Ni que decir tiene que éste también es un tema que reclama sensibilidad y equilibrio, en este caso entre culturas hegemónicas y minorizadas en el Estado. De entrada, los padres de la Constitución de 1978, siguiendo la estela de la de 1931, instituyeron un modelo lingüístico que sólo menciona el castellano, que es de obligado conocimiento y oficial en todas partes. No se les ocurrió hacer como en Quebec o en las esquinas suizas, donde se puede utilizar cualquier lengua oficial, por supuesto en las instituciones que son comunes. Quiero decir que el hecho de que el catalán sea una lengua con una notable demografía (más de 10 millones de hablantes) y cuente con una amplia producción cultural y comunicativa debe llevar a cambios estructurales para que el Estado se reconozca de una vez por todas como plurilingüe. No bastan medidas ejecutivas como el formato bilingüe del documento de identidad o el permiso de conducir. Es necesario que el plurilingüismo se normalice en los tribunales y en la Administración del Estado, como reclama el Comité de Ministros del Consejo de Europa en las sucesivas rondas de monitorización de la Carta Europea de Lenguas Regionales y Minoritarias.

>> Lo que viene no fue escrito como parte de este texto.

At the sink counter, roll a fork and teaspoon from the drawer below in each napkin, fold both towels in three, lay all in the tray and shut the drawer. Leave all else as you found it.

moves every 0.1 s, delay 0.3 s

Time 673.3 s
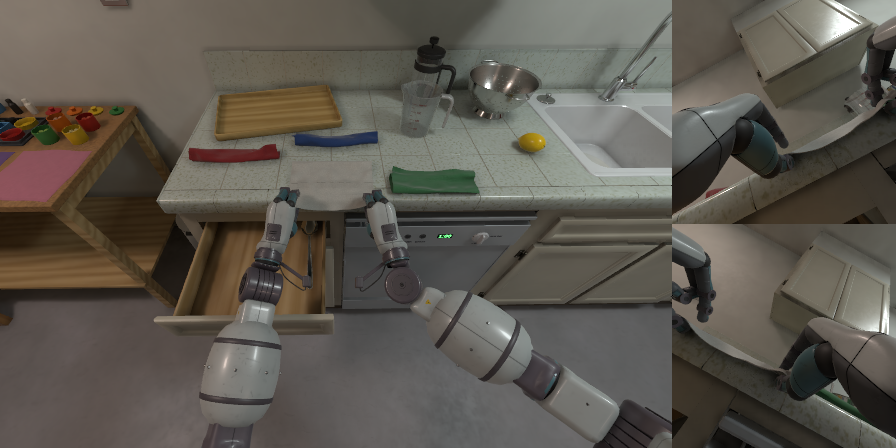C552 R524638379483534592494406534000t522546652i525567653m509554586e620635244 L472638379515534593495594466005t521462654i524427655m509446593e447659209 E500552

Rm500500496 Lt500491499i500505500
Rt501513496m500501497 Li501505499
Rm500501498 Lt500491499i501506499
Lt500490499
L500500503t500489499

Ciertamente, en este contexto toman especial valor algunos acuerdos políticos recientemente orientados a la garantía del plurilingüismo, como la reforma del Reglamento del Congreso de los Diputados, que ha permitido utilizar cualquiera de las lenguas oficiales, o el compromiso de favorecer la presencia de todas las lenguas oficiales en la UE, donde son oficiales otras lenguas menos habladas como el danés, el gaélico (irlandés), el croata, el esloveno, el maltés, el lituano, el letón o el estonio. Pero todo esto sería más fácil y más sostenible si antes damos pasos dentro a favor del reconocimiento político, institucional y legal del plurilingüismo.